J.J. smiled to himself and ran his fingers slowly over the curves and valleys of the pattern Luke had embossed into the leather of the belt. It had taken him a while to see that the pattern was his name, J.J., done in various fancy scripts. Luke had been very pleased when J.J. commented on it.
J.J.'s birthday had been unusually happy for another reason, too, as it marked the end of his apprenticeship to Mr. Tomasini. He was now a Master Baker and the youngest Master Baker that anyone could remember. Best of all, he no longer had to be at the bakery at three-thirty every morning and now he received real wages for his work. He thought about how small his wages actually were and sighed, drawing a sharp glance from his mother. He straightened his shoulders and tried to look interested in the sermon.
Idle wishing had never gotten anyone anywhere, J.J. knew, and so, when he saw something he wanted, he set about finding a way to get it. What he had seen was a gold chain in the window of Mr. Clifford's jewelry store. The moment he saw it he knew Luke had to have it, to replace the leather thong that carried his mother's gold ring.

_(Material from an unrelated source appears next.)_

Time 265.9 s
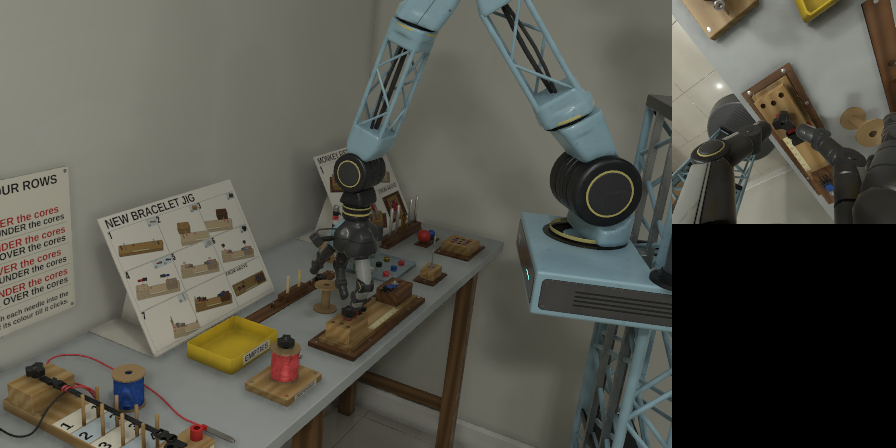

Of course, the chain cost far more than J.J. could afford but he had convinced Mr. Clifford to let him work for part of the price. Now, every afternoon when he finished at the bakery, he went to Mr. Clifford's shop where he spent an hour cleaning, dusting the display cases and keeping the storage room neat. They had worked out a schedule so that the chain would be J.J.'s in time for Christmas.
Reverend Shaffner's sermon finally came to a close and the congregation sang Abide with Me, one of J.J.'s favorite hymns. On the steps outside, the Reverend beamed when Tom shook his hand and thanked him for a most thought provoking sermon. J.J. and Luke each mumbled something and quickly got out of the way, both certain that Reverend Shaffner was fully aware of their lack of attentiveness.

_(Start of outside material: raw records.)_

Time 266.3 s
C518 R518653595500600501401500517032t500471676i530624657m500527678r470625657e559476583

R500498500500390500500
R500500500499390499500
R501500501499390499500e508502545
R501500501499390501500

Louisa was aware of it also, but she did not allow it to pass with a handshake and unintelligible mumble. "I will thank both of you gentlemen," she said as the buggy turned away from the church, "to demonstrate a bit more deference to the Lord as well as courtesy to Reverend Shaffner. We do not attend services in order to provide you with time to daydream." She faced forward again, adding, "you would both do well to observe and emulate your brother."
In the back of the buggy Tom merely shrugged, implying that he couldn't help it if this morning's sermon had actually been of interest to him. Luke and J.J. looked at each other. "Yes ma'am. Beg your pardon, ma'am." They spoke in unison, as though it had been rehearsed.

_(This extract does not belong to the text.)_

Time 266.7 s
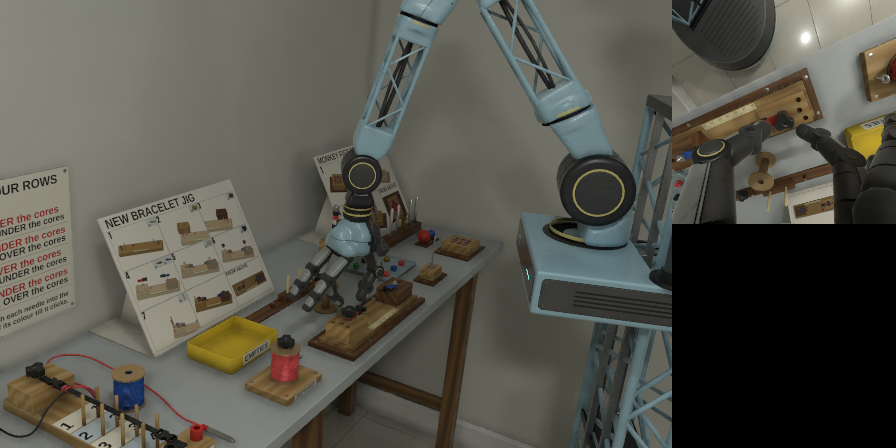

Louisa turned around on her seat. "It is not my pardon you must beg, it is that of the Lord and the Reverend Shaffner. I am quite certain the Lord will accept any apology you might wish to offer; I cannot, however, speak for the good reverend."
The implication was quite clear: a simple prayer would satisfy God but a formal apology would have to be made to Reverend Shaffner. The two boys contemplated this with some dismay.
It turned out to be quite a warm day and so, after dinner, the family gathered on the porch for lazy conversation and cool lemonade. Even Eliot was there, Millicent having sent him home so she could gossip with a friend about the latest in wedding fashions.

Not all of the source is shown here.